Asgari ücrete tepkiler devam ediyor   Konuyu açan: Dostane   İlk Mesaj: 12-29-2010 (17:21)   Son Mesaj: 12-29-2010 (17:21)    Cevap: 0    Gösterim: 681  

    12-29-2010

    Asgari ücrete tepkiler devam ediyor

    Asgari ücrete tepkiler devam ediyor


    Türk-İş, DİSK Türk Büro-Sen'in dün belirlenen asgari ücret ile ilgili tepkileri dinmedi. Üç sendikadan yapılan açıklamada ortak mesaj vardı.

    Türk-İş tarafından yapılan açıklamada, savundukları görüşlerin büyük bir bölümünün Asgari Ücret Tespit Komisyonu'nca dikkate alınmadığı belirtilerek, ''Bunun sonucu, belirlenen asgari ücret düzeyi yetersiz ve ülkenin bugünkü koşullarında insan onuruna yaraşır bir yaşam düzeyi sağlamaktan yine uzak kalmıştır'' değerlendirmesi yapıldı.
    Yazılı açıklamada, yeni asgari ücretin, Asgari Ücret Tespit Komisyonu'nun işveren-hükümet kesimi temsilcilerinin oy çoğunluğuyla belirlendiği, Türk-İş'in ise komisyon toplantılarında, artış oranına muhalif tavır sergilediği kaydedildi.
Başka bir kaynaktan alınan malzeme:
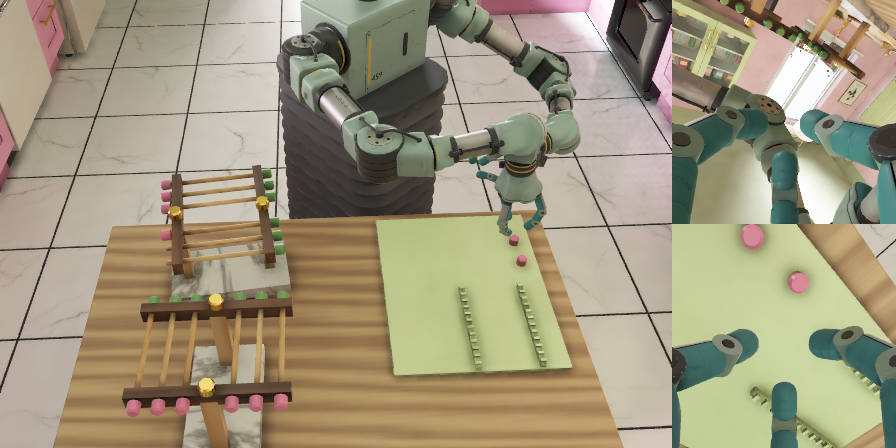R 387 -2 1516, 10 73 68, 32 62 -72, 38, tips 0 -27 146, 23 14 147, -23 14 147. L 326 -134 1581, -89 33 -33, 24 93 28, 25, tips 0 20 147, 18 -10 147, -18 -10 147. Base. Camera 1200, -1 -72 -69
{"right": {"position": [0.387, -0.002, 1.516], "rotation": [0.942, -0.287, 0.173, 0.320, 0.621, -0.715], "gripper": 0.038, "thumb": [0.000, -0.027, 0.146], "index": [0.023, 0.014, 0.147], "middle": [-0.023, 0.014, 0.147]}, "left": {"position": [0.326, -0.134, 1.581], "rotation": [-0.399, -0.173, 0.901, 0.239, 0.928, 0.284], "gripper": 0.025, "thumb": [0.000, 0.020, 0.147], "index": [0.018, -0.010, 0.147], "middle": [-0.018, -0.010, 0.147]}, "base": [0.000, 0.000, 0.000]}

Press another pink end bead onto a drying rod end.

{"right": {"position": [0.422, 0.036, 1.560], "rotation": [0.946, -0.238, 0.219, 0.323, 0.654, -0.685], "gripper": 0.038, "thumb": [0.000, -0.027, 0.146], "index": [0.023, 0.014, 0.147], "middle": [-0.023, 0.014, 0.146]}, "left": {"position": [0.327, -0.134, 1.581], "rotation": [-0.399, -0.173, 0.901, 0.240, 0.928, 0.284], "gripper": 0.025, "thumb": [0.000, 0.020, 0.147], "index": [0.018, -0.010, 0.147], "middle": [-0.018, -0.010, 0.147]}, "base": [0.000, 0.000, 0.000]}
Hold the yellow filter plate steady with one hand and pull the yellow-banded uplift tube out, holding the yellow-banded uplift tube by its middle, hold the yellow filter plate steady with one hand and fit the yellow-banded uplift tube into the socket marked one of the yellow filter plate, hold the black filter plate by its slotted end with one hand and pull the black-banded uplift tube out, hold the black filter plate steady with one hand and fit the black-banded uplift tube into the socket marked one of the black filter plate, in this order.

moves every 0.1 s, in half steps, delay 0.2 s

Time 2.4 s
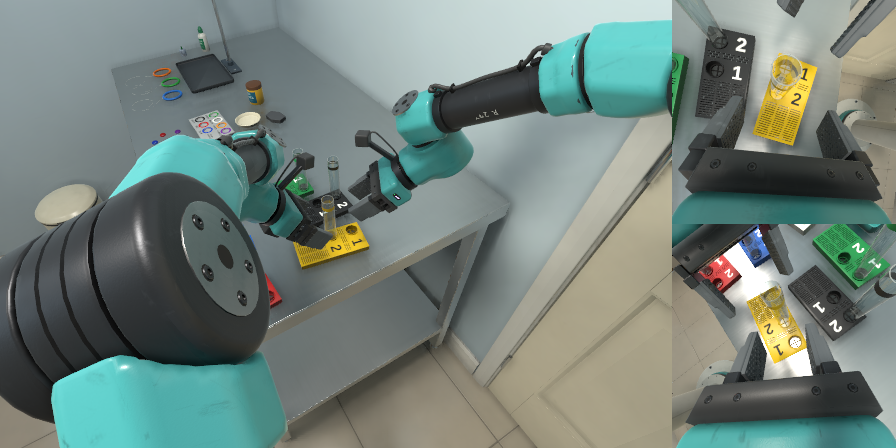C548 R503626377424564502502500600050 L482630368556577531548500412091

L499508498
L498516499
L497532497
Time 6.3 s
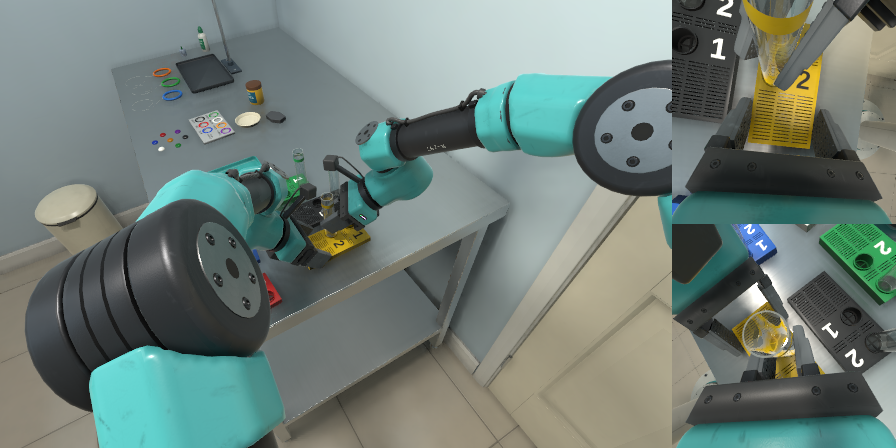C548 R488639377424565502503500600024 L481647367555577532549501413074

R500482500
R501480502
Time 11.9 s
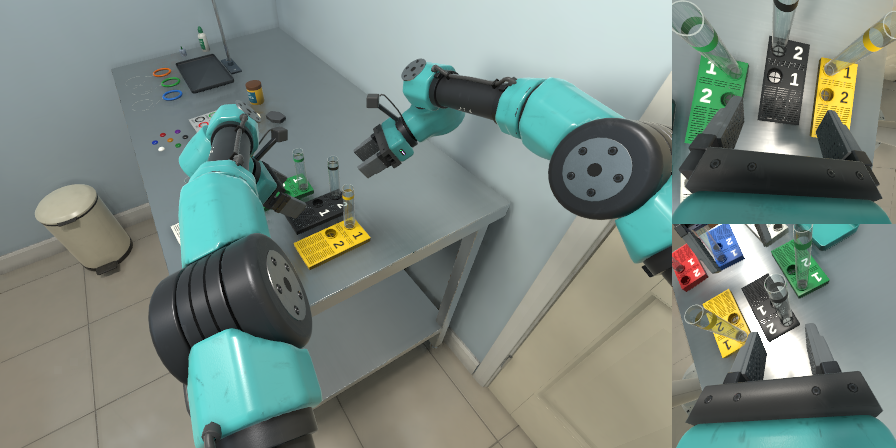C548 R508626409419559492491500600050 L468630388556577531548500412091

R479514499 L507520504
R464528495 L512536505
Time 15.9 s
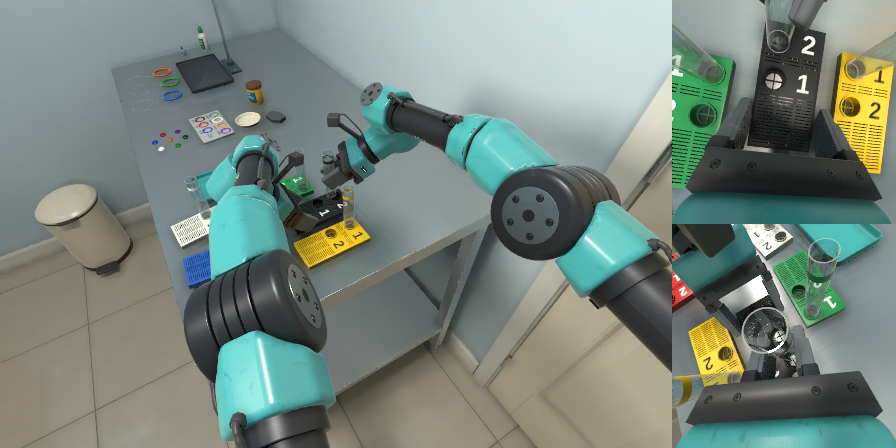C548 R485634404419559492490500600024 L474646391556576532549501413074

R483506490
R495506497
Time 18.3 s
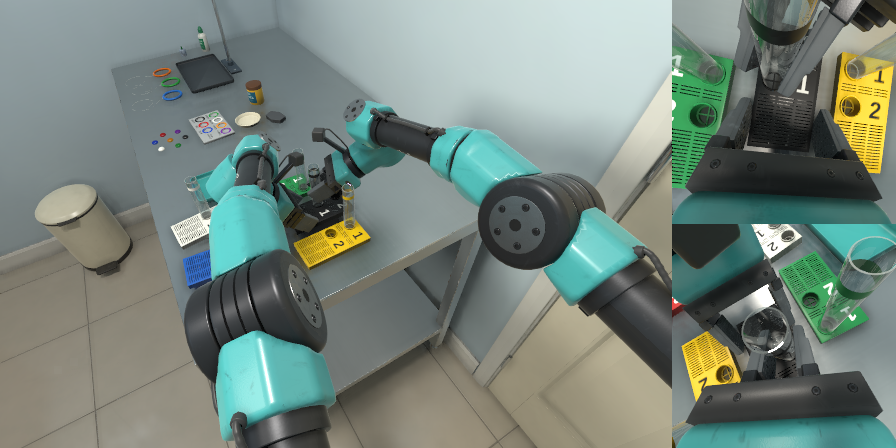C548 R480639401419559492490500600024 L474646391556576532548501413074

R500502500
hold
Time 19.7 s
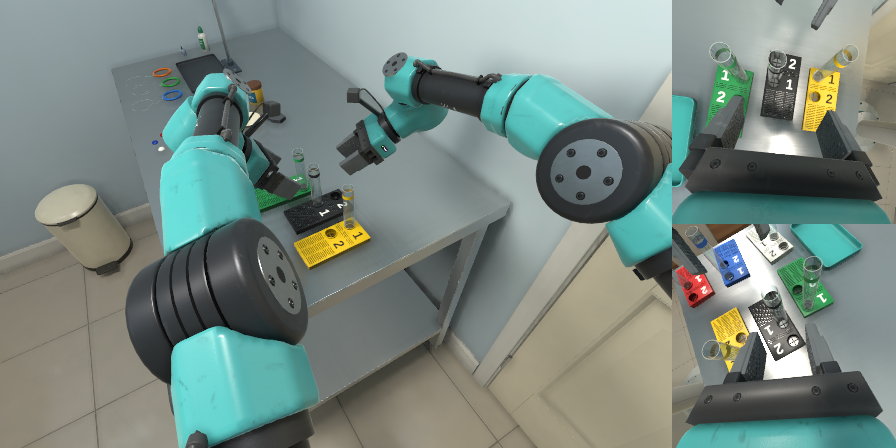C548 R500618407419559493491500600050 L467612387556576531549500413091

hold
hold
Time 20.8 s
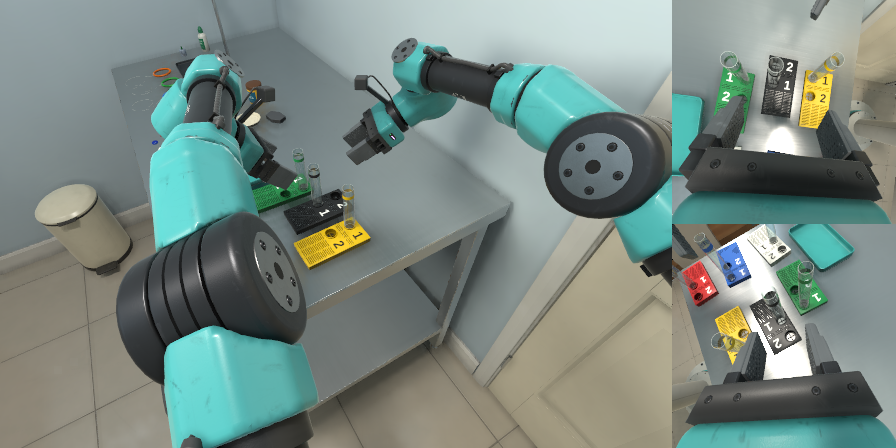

    Açıklamada, ''Asgari ücretin, işçi ve ailesinin günün ekonomik ve sosyal koşullarına göre, insanca yaşamasını mümkün kılacak ve insanlık onuruyla bağdaşacak, bilimsel, objektif yöntemler ve güvenilir verilerle tespit edilen taban ücreti'' olduğuna dikkat çekildi. Türk-İş'in açıklamasında şu görüşlere yer verildi:

    ''Asgari ücretin belirlenmesi çalışmalarında göz önünde tutulması gereken temel husus, çalışanların karşı karşıya bulundukları geçim koşullarıdır. Bu bir anayasal zorunluluktur. Çalışanlara insan onurunun gerektirdiği yaşama düzeyini sağlayamaya yetecek asgari ücretin belirlenmesi, bu işle görevlendirilen komisyonun gözetmesi gereken temel ilkedir.

    Türk-İş'in 24 yıldan bu yana her ay düzenli olarak hesapladığı açlık ve yoksulluk sınırı verileri, çalışanların geçim şartlarını ortaya koyan önemli bir göstergedir. Asgari Ücret Tespit Komisyonu, geçim koşullarını hesaplaması için Türkiye İstatistik Kurumu'na (TÜİK) görev vermiştir. Aralık 2010 tarihi itibariyle TÜİK'in tek işçi için hesapladığı tutar net 900,09 liradır.

    İşçi kesimi, TÜİK tarafından Aralık 2010 tarihi itibariyle belirlenen net tutara 2010 yılı enflasyon hedefi ile refah payı ilavesiyle asgari ücretin belirlenmesini talep etmiştir. Ancak devletin resmi kurumu TÜİK tarafından belirlenen tutar bile komisyonda görev yapan işveren-hükümet kesimi temsilcileri tarafından pazarlık konusu yapılmış ve daha düşük belirlenerek, işçi kesiminin karşı oyuna rağmen oy çokluğuyla kabul ve ilan edilmiştir. Düşük belirlenen asgari ücret tutarıyla, çalışanların aileleri ile birlikte gıda, konut (kira, elektrik, su, yakıt), giyim, sağlık, ulaşım ve kültür gibi zorunlu ihtiyaçlarını günün fiyatları üzerinden asgari düzeyde bile olsa, karşılaması mümkün değildir. Çalışanlar aileleri ile birlikte, insana yakışmayan olumsuz yaşama koşullarına terk edilmiştir.''

    ''VERGİ YÜKÜ TAŞINAMAZ BOYUTTA''

    Ekonomide olumlu gelişmeler yaşandığı ifade edilmesine rağmen, bunun işçi ücretlerine yansıtılmadığı öne sürülen açıklamada, ''Türkiye, demokrasinin, işçi hak ve özgürlüklerinin, sosyal koruma uygulamalarının olmadığı, tartışma konusu edildiği ülkelerde uygulanan ücret politikalarını, asgari ücret düzeyini emsal alan yaklaşımları benimseyen bir ülke olmamalıdır'' denildi.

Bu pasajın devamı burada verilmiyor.